When it comes to manual vs graphical programming, I tend to agree with your answers. This is why, ideally, I'll find a way to let the user always choose between typing and graphical programming. A line-by-line parser (+partial interpreter) might be able to convert typed code into graphical design. It is possible. Let's all cross our fingers.
Are there caveats to providing both typing and graphical programming capabilities that I should think about and analyze carefully?
I have already worked on template classes (and more generally type-level C++) and their graphical representation.
See there for an example of graphical representation of template classes. Boxes represent classes or class templates. First top node is the class itself, the next ones (if any) are typedef instructions inside the class. Bottom nodes are template arguments. Edges, of course, connect classes to template arguments for instantiations.
I already have a prototype for working on such type-level diagrams.
If you feel this way of representing template classes is plain wrong, don't hesitate to say so and why!
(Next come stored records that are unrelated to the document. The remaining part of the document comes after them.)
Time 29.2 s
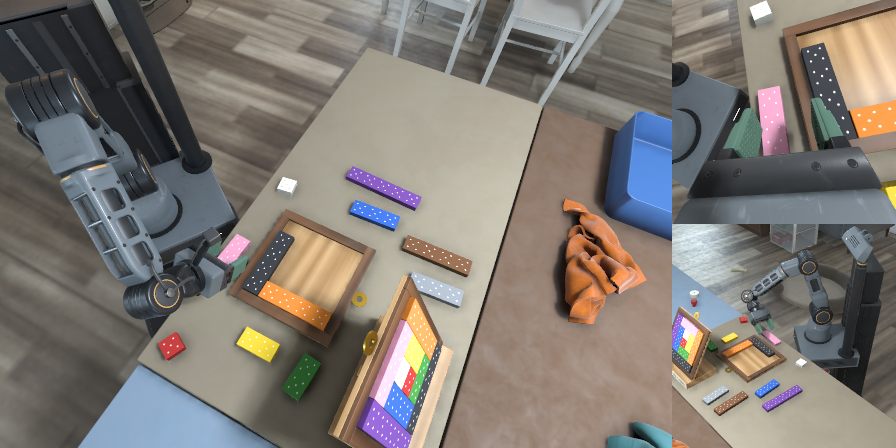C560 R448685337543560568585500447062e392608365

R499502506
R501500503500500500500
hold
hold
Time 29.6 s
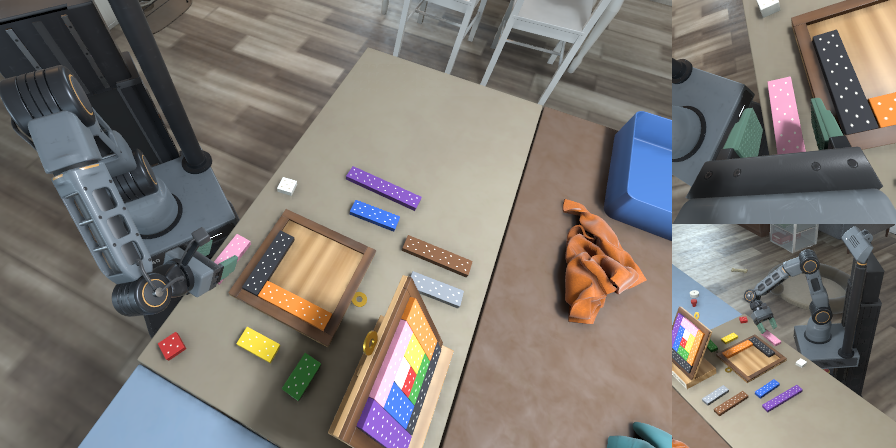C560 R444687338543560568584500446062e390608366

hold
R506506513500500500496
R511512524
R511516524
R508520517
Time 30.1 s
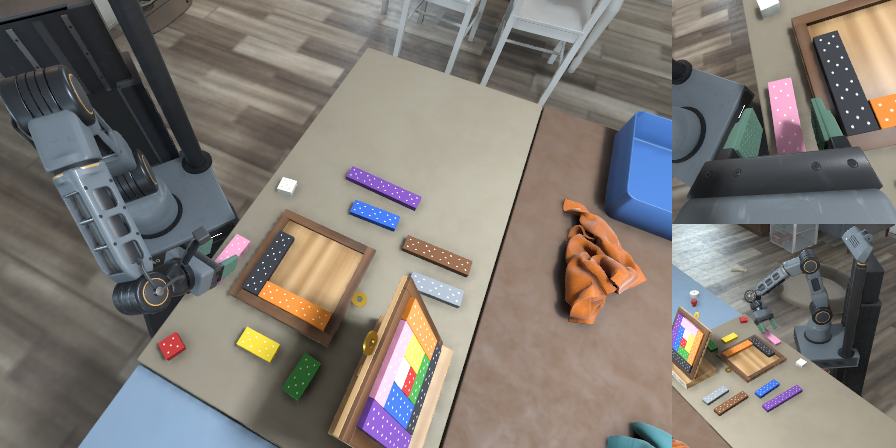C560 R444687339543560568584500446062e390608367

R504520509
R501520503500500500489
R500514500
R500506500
Much as I like Scratch, it is still much quicker for an experienced programmer to write code using a text editor than it is to drag blocks around, This has been proved time and again with any number of graphical programming environments.
Writing code is the easiest part of a developers day. I don't think we need more help with that. Reading, understanding, maintaining, comparing, annotating, documenting, and validating is where - despite a gargantuan amount of tools and frameworks - we still are lacking.
To dissect your pros:
Intuitive and simple for small applications - replace that with "misleading". It makes it look simple, but it isn't: As long as it is simple, VB.NET is simpler. When it gets complicated, visual design would get in the way.
Help avoid typos - that's what a good style, consistency and last not least intellisense are for. The things you need anyway when things aren't simple anymore.
Wrong level
You are thinking on the wrong level: C++ statements are not reusable, robust components, they are more like a big bag of gears that need to be put together correctly. C++ with it's complexity and exceptions (to rules) isn't even particulary suited.
If you want to make things easy, you need reusable components at a much higher level. Even if you have these, plugging them together is not simple. Despite years of struggle, and many attempts in many environments, this sometimes works and often fails.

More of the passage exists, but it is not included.